3. Reliving Your Bat Mitzvah
G: In college, I hosted a special radio show called Grey’s Bat Mitzvah playing songs from… you guessed it… my bat mitzvah. I still have that Spotify playlist.
D: Sadly, I did not attend any bar or bat mitzvahs in my adolescence. Although, I did work one at the Bronx Zoo in my short lived time working as a scavenger hunt leader in NYC. The kippahs had elephants on them! It was fun and nostalgic to revisit the songs from Grey’s bat mitzvah, and it was an excuse to dress up and dance in our apartment.
4. Discussing Jewish Crushes
D: Who are your biggest Jewish celeb crushes?
D: You…. 😉 And Winona Rider. Seriously though, what has your experience with Judaism been like as a queer woman?
G: First off, I have been extremely privileged in terms of my family’s acceptance of my queerness, especially my parents. My parents, who let me wear matching tracksuits with my dad, have always been extremely loving and accepting. I do not know if that has to do with them both being educators or our Judaism. However, I do think from my own experience that Jews are generally accepting of the LGBTQ+ community. I have a cousin who is a gay-identifying rabbi at a congregation on the Upper East Side of Manhattan, and our family and his Jewish community have welcomed him with open arms.

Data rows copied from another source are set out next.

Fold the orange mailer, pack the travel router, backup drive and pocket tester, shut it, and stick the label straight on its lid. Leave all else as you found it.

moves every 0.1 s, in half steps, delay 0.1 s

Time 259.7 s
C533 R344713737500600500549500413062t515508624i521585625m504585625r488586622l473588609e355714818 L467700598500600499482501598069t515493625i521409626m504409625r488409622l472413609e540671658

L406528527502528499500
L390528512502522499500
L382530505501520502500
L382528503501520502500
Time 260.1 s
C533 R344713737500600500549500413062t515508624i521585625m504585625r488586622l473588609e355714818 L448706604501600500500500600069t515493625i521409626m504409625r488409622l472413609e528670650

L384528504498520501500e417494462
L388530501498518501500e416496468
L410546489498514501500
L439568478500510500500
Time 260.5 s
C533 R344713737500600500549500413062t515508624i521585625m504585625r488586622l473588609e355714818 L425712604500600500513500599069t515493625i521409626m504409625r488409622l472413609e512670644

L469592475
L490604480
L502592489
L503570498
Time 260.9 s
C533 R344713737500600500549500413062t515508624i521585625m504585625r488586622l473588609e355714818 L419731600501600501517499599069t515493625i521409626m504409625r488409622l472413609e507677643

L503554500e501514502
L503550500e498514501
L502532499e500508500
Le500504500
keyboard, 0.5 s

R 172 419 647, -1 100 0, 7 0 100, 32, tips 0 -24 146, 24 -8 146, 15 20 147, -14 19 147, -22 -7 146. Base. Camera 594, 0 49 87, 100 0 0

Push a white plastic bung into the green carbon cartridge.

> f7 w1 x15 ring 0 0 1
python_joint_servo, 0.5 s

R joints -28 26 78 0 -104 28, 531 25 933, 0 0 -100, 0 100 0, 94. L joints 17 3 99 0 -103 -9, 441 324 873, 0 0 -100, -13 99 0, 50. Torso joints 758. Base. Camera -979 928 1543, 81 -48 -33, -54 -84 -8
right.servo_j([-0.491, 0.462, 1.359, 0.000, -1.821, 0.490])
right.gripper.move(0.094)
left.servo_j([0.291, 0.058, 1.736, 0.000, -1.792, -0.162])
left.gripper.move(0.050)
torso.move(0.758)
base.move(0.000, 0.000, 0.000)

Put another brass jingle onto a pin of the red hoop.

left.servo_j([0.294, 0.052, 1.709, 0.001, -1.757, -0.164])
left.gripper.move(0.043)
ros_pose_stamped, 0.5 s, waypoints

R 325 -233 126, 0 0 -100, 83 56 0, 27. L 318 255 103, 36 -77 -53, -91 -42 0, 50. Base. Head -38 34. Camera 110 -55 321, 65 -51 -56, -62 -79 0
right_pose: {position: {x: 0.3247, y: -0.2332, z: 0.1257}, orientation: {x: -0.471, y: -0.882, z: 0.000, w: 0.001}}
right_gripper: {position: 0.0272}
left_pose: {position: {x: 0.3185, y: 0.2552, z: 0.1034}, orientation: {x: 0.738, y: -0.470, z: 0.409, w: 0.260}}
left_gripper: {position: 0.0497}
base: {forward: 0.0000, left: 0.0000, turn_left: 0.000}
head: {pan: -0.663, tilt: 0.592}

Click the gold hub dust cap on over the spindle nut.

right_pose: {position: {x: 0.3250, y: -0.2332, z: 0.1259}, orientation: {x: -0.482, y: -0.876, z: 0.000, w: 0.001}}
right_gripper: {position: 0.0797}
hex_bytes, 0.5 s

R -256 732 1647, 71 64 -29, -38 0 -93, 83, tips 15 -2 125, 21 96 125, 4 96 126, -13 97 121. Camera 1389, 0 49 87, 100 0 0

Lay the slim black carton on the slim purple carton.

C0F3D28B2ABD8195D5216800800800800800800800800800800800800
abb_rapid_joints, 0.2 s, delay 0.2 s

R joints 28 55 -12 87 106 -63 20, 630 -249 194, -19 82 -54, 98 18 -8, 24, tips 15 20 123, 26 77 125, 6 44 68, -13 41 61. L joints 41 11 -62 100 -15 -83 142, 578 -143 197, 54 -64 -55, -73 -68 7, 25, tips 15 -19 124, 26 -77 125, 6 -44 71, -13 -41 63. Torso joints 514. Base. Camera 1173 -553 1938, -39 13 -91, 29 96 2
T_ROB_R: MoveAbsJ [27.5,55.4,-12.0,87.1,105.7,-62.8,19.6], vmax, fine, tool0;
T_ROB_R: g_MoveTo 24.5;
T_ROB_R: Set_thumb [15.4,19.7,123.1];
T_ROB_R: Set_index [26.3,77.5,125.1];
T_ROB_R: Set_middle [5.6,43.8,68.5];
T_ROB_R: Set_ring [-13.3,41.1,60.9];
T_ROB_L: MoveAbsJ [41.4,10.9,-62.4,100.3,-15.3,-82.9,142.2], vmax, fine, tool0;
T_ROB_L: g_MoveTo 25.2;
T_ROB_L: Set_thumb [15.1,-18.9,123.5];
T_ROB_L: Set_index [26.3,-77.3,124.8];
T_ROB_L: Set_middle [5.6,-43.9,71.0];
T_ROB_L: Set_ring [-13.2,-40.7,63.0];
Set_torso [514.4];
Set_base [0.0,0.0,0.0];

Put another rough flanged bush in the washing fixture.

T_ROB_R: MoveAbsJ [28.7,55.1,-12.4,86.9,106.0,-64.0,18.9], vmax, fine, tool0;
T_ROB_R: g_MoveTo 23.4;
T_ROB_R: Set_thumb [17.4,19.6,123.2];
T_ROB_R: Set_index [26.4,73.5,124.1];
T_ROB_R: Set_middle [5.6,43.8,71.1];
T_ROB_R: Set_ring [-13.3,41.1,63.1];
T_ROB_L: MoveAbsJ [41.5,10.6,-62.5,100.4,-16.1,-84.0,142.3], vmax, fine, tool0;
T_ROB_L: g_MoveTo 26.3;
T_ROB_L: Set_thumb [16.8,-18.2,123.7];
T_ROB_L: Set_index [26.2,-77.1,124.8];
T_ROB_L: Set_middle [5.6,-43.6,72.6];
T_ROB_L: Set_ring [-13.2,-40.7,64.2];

There are certainly exceptions, and sects of Judaism that are not accepting. However, there is something to be said about the intersectionalities between the persecution of Jews and the queer community that I find ties both communities together.
5. Other Ideas For The Coming Weeks
This quarantine and our journey together is just getting started, so here are some other ideas of things we would like to do to keep this going:
- Meeting the Jewish Parents (Over Facetime of Course)
- A Yiddish Lesson
- Explaining Jewish Memes (Thanks to the Alma Instagram for many)
- Playing Mahjong and Rummikub
- Cooking Jewish Food (Grey’s mom shared her top secret latke recipe)
So What Did We Learn?
One of our biggest takeaways through this experience is that even though Grey is teaching D. about Judaism, we are also building and sharing new traditions, and in turn, teaching each other. We have both been eager and open to experience this together, with D. excited to learn, Grey excited to teach, and vice versa. We look forward to a long time, hopefully, of sharing faith and tradition with each other in and out of this love lockdown.